State of Merrill Lynch up to its acquisition Print E-mail
Written by Bob   
The story within the story here is what was the state of Merrill Lynch leading up to the acquisition, and how did it get that way. A separate and rigorous inquiry is needed into how they could have taken on so much risk? The general public, even the press and congress, have become desensitized to the collapse of ML, in part, because the notion of taking on to much risk and possessing toxic assets is not news. As well, the manner in which ML revealed its losses, by eight and ten billions of dollars at a time, has somewhat softened the blow of their having required...if you count what was requested after the B of A, merger...over $85 billion dollars from the federal government. In the interest of disclosure, I worked there for many years.

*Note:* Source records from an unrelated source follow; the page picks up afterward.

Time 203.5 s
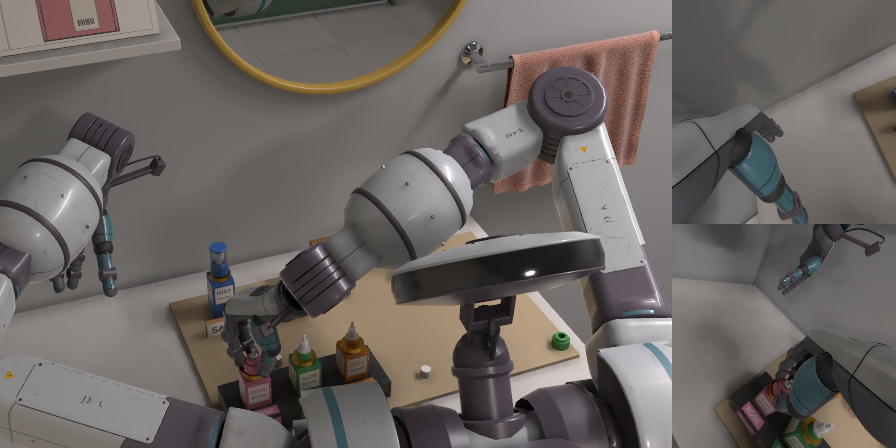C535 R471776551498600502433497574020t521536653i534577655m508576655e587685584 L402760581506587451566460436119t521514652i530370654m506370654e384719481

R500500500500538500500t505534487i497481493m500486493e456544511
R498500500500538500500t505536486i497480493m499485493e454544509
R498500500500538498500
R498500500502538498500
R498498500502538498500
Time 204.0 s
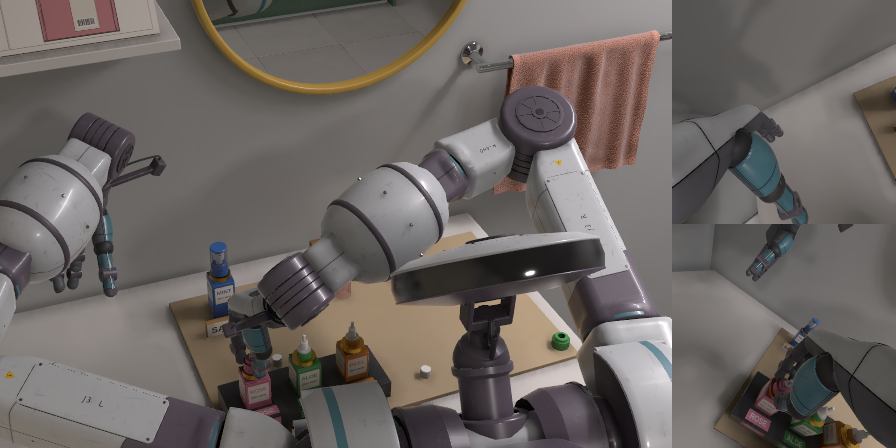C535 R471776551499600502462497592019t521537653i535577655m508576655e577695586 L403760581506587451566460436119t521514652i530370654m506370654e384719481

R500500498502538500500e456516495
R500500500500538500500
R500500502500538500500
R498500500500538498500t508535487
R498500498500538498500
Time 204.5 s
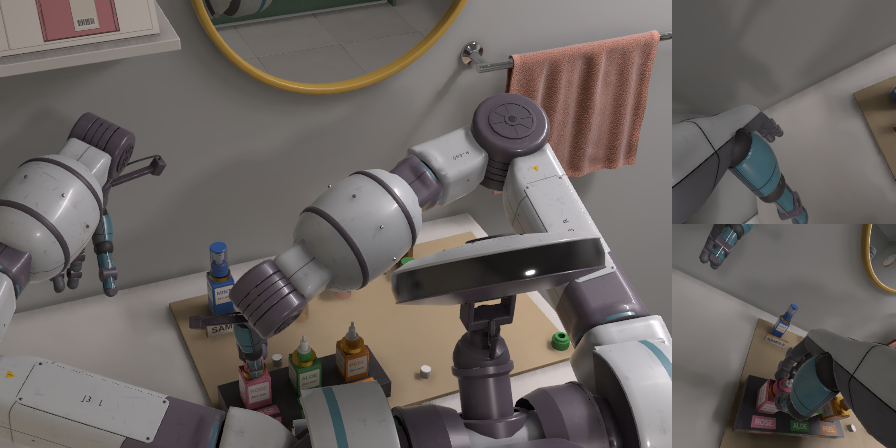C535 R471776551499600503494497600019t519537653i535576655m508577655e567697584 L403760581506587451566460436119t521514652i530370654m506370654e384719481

As the firm evolved away from what I would call corporate focused executives who worried about the enterprise, and towards trading floor and finance types who worried about the P and L of institutional business units, and the remuneration for individuals and themselves associated with these businesses, the internal culture became as toxic as the assets that would later bring it down. The big time trading heads would look down their noses at retail and asset management businesses and concentrate on ways to undermine them, and the senior executives who ran them. They succeeded. Like anything of this nature, it took time. Orange County and Enron, if you check the records, show a firm unwilling to open its books and admit its transgressions, as had been its culture, instead stonewalling with legally permissible, though somewhat incredible, courtroom maneuvers, going so far as appeal a judge's decision to publish grand jury testimony which he felt would benefit the public good if done. Again, this was the firm's right, but what was it worried about. lastly, the palace coup that put in place the men and women who brought down the firm will, or should, be studied at Harvard Business School, or maybe political science departments, for the manner in which the ascending chairman consolidated the chairmanship and the presidency, got rid of every rival and most direct reports, filled key roles with weak sycophants, and dismissed the very two men on the board who engineered the coup for him.

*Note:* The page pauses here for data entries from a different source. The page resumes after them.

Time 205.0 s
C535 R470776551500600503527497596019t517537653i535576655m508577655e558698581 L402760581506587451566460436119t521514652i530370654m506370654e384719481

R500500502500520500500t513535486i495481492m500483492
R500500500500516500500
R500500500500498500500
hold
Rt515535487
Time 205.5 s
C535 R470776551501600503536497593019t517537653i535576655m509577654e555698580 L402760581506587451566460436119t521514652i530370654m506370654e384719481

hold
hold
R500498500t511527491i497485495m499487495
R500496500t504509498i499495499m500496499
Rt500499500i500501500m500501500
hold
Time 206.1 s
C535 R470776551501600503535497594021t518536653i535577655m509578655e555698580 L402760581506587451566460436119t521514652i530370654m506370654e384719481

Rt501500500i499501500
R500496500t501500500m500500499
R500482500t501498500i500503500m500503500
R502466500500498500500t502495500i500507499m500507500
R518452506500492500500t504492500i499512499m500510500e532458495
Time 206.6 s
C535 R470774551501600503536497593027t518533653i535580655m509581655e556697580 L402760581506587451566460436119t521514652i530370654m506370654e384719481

In fairness, I have an axe to grind with the way the firm was run during may last years, and my last days were spend with a heavy heart. That said, I loved the company and it was as much an influence on my life as my family. Now, this is my take, my opinion. But, nonetheless, here we are: Careers ruined. Life savings savaged. Jobs lost...and a country put at greater risk by financial mismanagement, than the threats of nuclear power and decease combined. Its time someone looked into what happened at Merrill Lynch, and hold those responsible to account.